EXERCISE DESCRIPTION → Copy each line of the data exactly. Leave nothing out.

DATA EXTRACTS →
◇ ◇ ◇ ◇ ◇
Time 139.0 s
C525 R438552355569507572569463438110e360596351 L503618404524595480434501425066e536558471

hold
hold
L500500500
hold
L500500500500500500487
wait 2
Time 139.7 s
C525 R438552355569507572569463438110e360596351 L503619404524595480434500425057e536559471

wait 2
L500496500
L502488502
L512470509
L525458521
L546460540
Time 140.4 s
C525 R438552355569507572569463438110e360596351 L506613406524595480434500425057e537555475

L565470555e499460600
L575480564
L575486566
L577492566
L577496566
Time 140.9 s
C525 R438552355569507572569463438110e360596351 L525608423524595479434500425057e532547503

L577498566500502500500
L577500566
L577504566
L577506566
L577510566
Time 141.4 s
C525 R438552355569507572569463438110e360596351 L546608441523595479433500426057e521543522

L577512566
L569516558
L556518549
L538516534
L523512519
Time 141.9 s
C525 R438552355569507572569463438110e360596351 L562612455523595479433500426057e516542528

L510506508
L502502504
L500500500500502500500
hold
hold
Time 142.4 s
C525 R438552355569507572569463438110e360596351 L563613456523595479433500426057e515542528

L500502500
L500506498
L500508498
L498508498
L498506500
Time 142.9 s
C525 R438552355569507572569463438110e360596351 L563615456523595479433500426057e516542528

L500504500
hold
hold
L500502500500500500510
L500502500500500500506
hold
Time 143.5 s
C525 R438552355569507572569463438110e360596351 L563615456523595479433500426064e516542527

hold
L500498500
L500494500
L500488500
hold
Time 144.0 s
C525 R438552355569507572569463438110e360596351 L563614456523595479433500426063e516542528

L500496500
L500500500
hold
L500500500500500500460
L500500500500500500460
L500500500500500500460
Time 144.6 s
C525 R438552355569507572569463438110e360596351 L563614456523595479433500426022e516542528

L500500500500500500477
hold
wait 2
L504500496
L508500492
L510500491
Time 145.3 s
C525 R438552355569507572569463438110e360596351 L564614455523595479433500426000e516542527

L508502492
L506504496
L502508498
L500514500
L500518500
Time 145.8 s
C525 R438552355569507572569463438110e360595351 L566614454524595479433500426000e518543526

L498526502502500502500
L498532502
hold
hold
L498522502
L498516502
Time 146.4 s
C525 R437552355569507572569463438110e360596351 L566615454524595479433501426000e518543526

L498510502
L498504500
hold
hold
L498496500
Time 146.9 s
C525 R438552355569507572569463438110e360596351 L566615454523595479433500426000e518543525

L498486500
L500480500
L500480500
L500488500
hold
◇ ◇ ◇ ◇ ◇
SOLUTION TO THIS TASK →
Time 139.0 s
C525 R438552355569507572569463438110e360596351 L503618404524595480434501425066e536558471

hold
hold
L500500500
hold
L500500500500500500487
wait 2
Time 139.7 s
C525 R438552355569507572569463438110e360596351 L503619404524595480434500425057e536559471

wait 2
L500496500
L502488502
L512470509
L525458521
L546460540
Time 140.4 s
C525 R438552355569507572569463438110e360596351 L506613406524595480434500425057e537555475

L565470555e499460600
L575480564
L575486566
L577492566
L577496566
Time 140.9 s
C525 R438552355569507572569463438110e360596351 L525608423524595479434500425057e532547503

L577498566500502500500
L577500566
L577504566
L577506566
L577510566
Time 141.4 s
C525 R438552355569507572569463438110e360596351 L546608441523595479433500426057e521543522

L577512566
L569516558
L556518549
L538516534
L523512519
Time 141.9 s
C525 R438552355569507572569463438110e360596351 L562612455523595479433500426057e516542528

L510506508
L502502504
L500500500500502500500
hold
hold
Time 142.4 s
C525 R438552355569507572569463438110e360596351 L563613456523595479433500426057e515542528

L500502500
L500506498
L500508498
L498508498
L498506500
Time 142.9 s
C525 R438552355569507572569463438110e360596351 L563615456523595479433500426057e516542528

L500504500
hold
hold
L500502500500500500510
L500502500500500500506
hold
Time 143.5 s
C525 R438552355569507572569463438110e360596351 L563615456523595479433500426064e516542527

hold
L500498500
L500494500
L500488500
hold
Time 144.0 s
C525 R438552355569507572569463438110e360596351 L563614456523595479433500426063e516542528

L500496500
L500500500
hold
L500500500500500500460
L500500500500500500460
L500500500500500500460
Time 144.6 s
C525 R438552355569507572569463438110e360596351 L563614456523595479433500426022e516542528

L500500500500500500477
hold
wait 2
L504500496
L508500492
L510500491
Time 145.3 s
C525 R438552355569507572569463438110e360596351 L564614455523595479433500426000e516542527

L508502492
L506504496
L502508498
L500514500
L500518500
Time 145.8 s
C525 R438552355569507572569463438110e360595351 L566614454524595479433500426000e518543526

L498526502502500502500
L498532502
hold
hold
L498522502
L498516502
Time 146.4 s
C525 R437552355569507572569463438110e360596351 L566615454524595479433501426000e518543526

L498510502
L498504500
hold
hold
L498496500
Time 146.9 s
C525 R438552355569507572569463438110e360596351 L566615454523595479433500426000e518543525

L498486500
L500480500
L500480500
L500488500
hold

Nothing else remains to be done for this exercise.